Tangentially related: Determining whether the user is a bot should be done by checking whether they have the bot right, i.e.

async function isUserBot() {
    const rights = await mw.user.getRights();

    return rights.indexOf( 'bot' ) !== -1;
}

IIRC the majority of instruments are synchronous. If you'd prefer not to rewrite your synchronous instrument to an asynchronous one, then you can leverage that checking group membership is a synchronous operation and that the bot group a built-in group and grants the bot right to its users:

function isUserBot() {
    const groups = mw.user.getGroups();

    return groups.indexOf( 'bot' ) !== -1;
}
cjming moved this task from Doing to Code Review on the Web-Team-Backlog (Kanbanana-FY-2021-22) board.
cjming subscribed.

Change 791422 merged by jenkins-bot:

[schemas/event/secondary@master] Add is-anon, is-bot properties to schema

https://gerrit.wikimedia.org/r/791422

Change 791425 merged by jenkins-bot:

[mediawiki/extensions/WikimediaEvents@master] Populate is-anon, is-bot properties during web a/b test enrollment

https://gerrit.wikimedia.org/r/791425

cjming updated the task description. (Show Details)
cjming updated the task description. (Show Details)
Jdlrobson subscribed.

This can be QAed directly in production.

@Jdlrobson, I'm unable to get this event. Can this be done in the network tab?

hi @Edtadros - not sure how to test this thoroughly in production.
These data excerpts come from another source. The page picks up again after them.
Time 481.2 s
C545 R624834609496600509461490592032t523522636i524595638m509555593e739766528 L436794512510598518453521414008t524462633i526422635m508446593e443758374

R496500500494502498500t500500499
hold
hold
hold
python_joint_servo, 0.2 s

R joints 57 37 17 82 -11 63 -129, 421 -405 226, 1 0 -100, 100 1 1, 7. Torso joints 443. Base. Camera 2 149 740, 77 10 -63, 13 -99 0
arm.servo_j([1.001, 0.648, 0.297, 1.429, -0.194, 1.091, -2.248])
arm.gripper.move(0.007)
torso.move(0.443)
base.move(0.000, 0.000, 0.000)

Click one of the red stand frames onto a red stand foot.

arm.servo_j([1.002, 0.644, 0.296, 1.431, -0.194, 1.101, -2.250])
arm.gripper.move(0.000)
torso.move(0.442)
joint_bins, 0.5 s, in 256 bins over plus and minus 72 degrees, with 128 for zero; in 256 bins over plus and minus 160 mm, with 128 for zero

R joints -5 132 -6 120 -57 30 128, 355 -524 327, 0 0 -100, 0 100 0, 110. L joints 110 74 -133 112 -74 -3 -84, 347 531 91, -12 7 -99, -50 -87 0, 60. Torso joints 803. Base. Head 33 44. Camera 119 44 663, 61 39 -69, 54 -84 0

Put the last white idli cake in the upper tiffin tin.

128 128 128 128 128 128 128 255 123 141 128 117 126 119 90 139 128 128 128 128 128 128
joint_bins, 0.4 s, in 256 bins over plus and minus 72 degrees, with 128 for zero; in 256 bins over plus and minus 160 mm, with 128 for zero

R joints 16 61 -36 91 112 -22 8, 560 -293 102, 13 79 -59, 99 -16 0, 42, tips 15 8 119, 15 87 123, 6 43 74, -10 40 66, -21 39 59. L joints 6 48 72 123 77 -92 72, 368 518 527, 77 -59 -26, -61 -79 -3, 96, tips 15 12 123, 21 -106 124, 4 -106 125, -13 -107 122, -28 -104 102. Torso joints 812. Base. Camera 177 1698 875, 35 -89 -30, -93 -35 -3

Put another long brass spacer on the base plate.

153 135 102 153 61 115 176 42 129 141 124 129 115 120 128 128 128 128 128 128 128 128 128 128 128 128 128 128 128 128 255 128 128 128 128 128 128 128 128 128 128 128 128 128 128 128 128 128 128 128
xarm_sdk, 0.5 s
I had a workaround for how to test locally with

mw.config.set( 'wgUserGroups', [ '*', 'bot' ] );

injected into the isUserBot() function.

Edtadros subscribed.

Test Result - Prod

Status: ✅ PASS
Environment: frwiki
OS: macOS Monterey
Browser: Chrome
Device: MBP
Emulated Device:NA

Test Artifact(s):

QA Steps

✅ AC1: Add field in mediawiki_web_ab_test_enrollment that tracks whether user is anon
✅ AC2: Add field in mediawiki_web_ab_test_enrollment that tracks whether user is bot

Screen Shot 2022-06-02 at 3.13.58 PM.png (271×789 px, 50 KB)

Screen Shot 2022-06-02 at 3.22.25 PM.png (229×769 px, 44 KB)

Screen Shot 2022-06-02 at 3.15.54 PM.png (274×830 px, 51 KB)

Thanks @cjming for your help testing this!